だからこそ、荘は球団に重宝された。それを証拠に、引退後の二郭がどちらも日本球界に指導者として残っていないのに対し、荘は95年に引退後、約15年間もロッテのコーチを務めている。91年に帰化し、コーチとしては坂元姓を名乗るなど、荘はどこまでも日本球界のために働き続けた男だったのだ。

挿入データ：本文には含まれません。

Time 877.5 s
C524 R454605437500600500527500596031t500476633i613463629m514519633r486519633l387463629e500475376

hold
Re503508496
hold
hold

この二郭一荘の話にはサラリーマンのためになる人生訓が詰まっている。確かに二郭のように有能な人材は会社の花形になりえるのだろうが、荘のように一段下がる実力でも、がむしゃらに働き続けることで高く評価されることもある。「量より質」ではなく「質より量」。いくら時代が変わり、成果至上主義が叫ばれようが、日本人のDNAにはまだまだ働き者を美徳とする価値観が残っているはずだ。
仕事をしていると、誰もが「できる男」に憧れるものだ。だからサラリーマンの多くは仕事で成果を上げること、つまり結果ばかりを求めてしまう。しかし本当に重要なのは、まずは「働く男」になることだ。勤勉実直な姿勢と労働量の増加。それが先々の結果につながることは間違いない。「働く男」は、時に「できる男」を超えるのだ。
※この連載は2012年4月から2013年9年まで全67回で紙面掲載されました。東スポnoteでは写真を増やし、全33回でお届けする予定です。